I wanted an iNterocitor and what I got was an iPadPro
Seasons greetings a couple days after Christmas AM. Still irregular slices of colored paper more various than the stars in the overlit night sky adorning the living room floor, and more cookies than my diabetic heart can stand on the dining room table. Not to mention, more food in the fridge than in all Cathay. Yes, mom, I intend to send the whole refrigerated box full of ravioli and meatballs; and breaded shrimp and chicken; and mixed salad kissed by balsamic vinegar and olive oil; and thin spaghetti drenched in shrimp sauce to the starving kids in…wait… not if I clean my plate. Those were your rules, not mine.
So from the three languages, that haunt me. Glædelig Jul, Buon Natale, Joyeux Noël and Godt NytÅr, Felice Anno Nuovo, Bonne année, to boot.

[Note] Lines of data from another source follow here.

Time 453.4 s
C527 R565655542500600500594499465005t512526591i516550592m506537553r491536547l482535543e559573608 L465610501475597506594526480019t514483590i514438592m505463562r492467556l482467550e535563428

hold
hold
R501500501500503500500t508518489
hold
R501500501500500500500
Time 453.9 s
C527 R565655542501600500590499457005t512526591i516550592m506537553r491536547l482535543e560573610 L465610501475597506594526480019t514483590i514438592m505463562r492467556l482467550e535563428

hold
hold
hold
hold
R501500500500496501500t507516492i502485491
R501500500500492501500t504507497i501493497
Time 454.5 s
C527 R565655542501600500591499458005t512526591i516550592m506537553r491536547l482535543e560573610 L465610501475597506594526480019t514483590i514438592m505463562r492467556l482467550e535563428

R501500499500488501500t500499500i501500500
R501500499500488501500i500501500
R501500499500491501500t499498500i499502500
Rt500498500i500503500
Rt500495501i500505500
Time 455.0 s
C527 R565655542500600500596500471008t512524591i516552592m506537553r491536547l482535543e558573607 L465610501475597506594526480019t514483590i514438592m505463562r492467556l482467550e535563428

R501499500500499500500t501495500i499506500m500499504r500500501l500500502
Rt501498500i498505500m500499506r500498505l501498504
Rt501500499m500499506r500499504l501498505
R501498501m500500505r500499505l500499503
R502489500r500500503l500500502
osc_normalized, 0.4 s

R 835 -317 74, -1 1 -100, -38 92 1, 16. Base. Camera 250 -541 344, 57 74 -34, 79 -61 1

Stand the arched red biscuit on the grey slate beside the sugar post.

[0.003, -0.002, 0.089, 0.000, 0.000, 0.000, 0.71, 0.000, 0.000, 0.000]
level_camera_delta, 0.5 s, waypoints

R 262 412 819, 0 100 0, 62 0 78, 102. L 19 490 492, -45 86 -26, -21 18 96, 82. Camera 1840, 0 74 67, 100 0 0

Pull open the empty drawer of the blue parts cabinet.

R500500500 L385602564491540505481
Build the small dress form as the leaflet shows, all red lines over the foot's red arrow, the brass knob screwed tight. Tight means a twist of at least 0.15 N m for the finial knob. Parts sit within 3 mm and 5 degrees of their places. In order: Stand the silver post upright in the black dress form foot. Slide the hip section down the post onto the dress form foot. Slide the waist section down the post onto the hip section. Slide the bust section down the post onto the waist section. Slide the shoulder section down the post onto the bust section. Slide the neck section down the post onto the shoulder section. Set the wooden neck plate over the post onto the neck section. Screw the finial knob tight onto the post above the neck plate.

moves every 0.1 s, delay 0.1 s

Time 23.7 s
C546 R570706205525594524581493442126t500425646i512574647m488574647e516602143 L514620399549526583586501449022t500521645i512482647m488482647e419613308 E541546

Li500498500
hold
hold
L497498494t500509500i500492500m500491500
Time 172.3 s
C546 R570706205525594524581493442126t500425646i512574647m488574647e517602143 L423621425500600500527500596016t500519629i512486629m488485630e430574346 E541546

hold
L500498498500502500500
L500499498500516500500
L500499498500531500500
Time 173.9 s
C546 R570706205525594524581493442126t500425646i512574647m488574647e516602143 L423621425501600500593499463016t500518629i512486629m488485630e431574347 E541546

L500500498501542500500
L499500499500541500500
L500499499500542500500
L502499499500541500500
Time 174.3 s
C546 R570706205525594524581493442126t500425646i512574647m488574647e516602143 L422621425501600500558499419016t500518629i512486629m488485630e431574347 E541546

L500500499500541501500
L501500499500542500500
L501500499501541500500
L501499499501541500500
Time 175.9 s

I’m not too impressed by the argument that science fiction is a predictive art. I’ve read and seen a lot of SF. Other than the time traveling couple ( I know it was one of you!) in the second episode “Time Is Just A Place” of the 1955 season of Science Fiction Theater who bring a small round domed device that rushes around vacuuming the floor awfully like a Roomba to a mid-fifties suburban neighborhood, (and, well, maybe the Star Trek flip phone) the idea of future prediction has not been as meaningful to me as much as the other elements which make up SF.
However, I, full of joy, send you to the internet site www.technovelgy.com. Please return after a day or two of perusal and rejoin me. A visit to this URL (I discovered it after an urging by Arthur C Clarke in an article) is enough to make me review and revise my opinion. A whole lot of invention and social interaction was predicted by science fiction. Technovelgy points the chapter and verse of the prediction and the result manifest in our jaded modern consumer driven society.
Me? I just received a ping from Exeter and although I am anxious to take the pilotless DC3 he will send for me tomorrow morning, I would hate it if he exploded my iPadPro when he ends our iMessage session.